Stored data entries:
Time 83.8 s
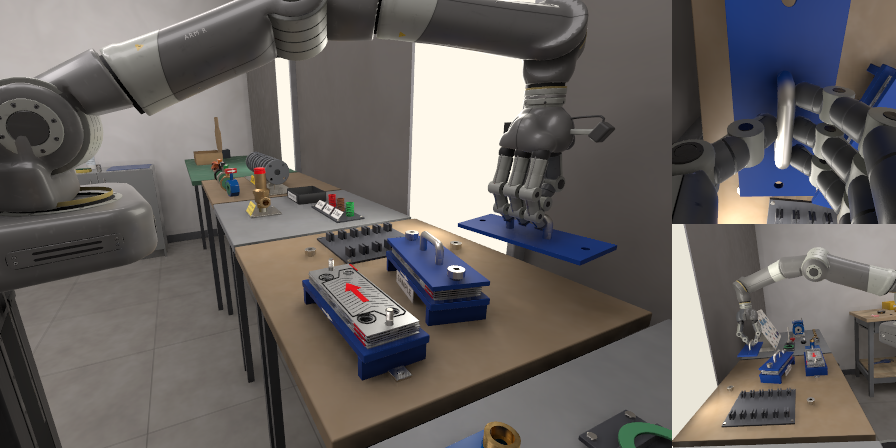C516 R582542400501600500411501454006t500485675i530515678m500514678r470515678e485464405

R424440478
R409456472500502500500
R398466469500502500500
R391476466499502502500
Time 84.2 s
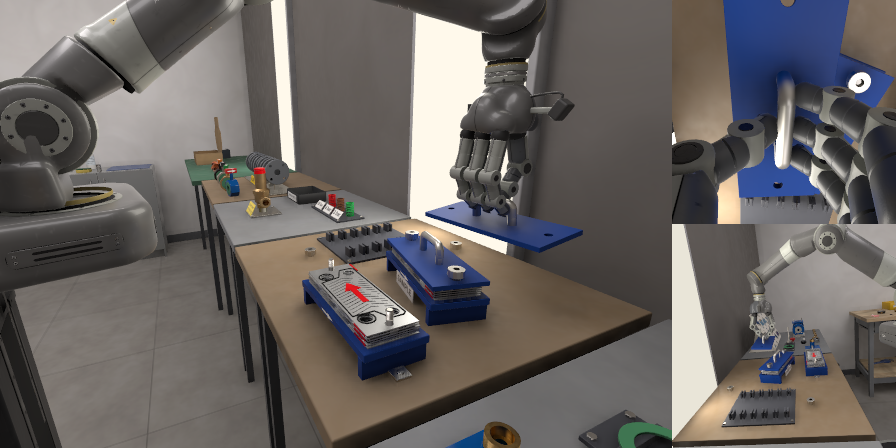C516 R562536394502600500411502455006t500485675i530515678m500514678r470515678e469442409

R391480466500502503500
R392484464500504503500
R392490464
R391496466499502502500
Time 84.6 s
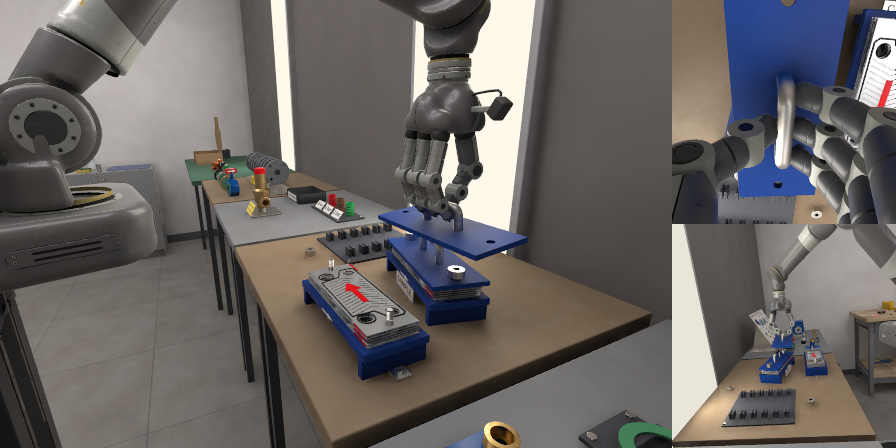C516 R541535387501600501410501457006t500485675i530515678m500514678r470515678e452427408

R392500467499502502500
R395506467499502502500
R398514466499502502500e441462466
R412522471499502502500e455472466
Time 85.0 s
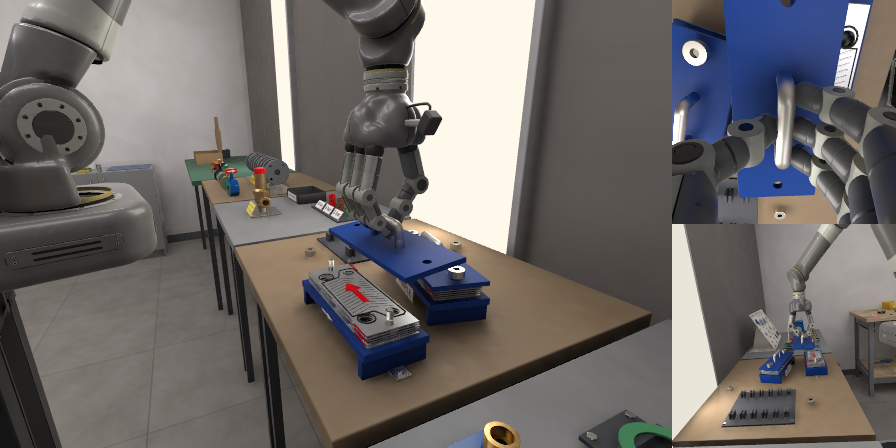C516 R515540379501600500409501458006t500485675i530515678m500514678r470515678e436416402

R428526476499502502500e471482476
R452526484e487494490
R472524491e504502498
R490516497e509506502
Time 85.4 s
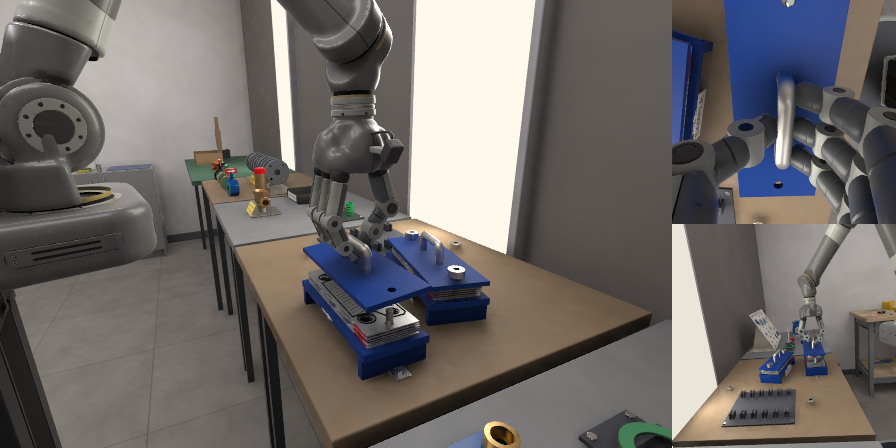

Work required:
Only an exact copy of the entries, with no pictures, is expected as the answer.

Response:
Time 83.8 s
C516 R582542400501600500411501454006t500485675i530515678m500514678r470515678e485464405

R424440478
R409456472500502500500
R398466469500502500500
R391476466499502502500
Time 84.2 s
C516 R562536394502600500411502455006t500485675i530515678m500514678r470515678e469442409

R391480466500502503500
R392484464500504503500
R392490464
R391496466499502502500
Time 84.6 s
C516 R541535387501600501410501457006t500485675i530515678m500514678r470515678e452427408

R392500467499502502500
R395506467499502502500
R398514466499502502500e441462466
R412522471499502502500e455472466
Time 85.0 s
C516 R515540379501600500409501458006t500485675i530515678m500514678r470515678e436416402

R428526476499502502500e471482476
R452526484e487494490
R472524491e504502498
R490516497e509506502
Time 85.4 s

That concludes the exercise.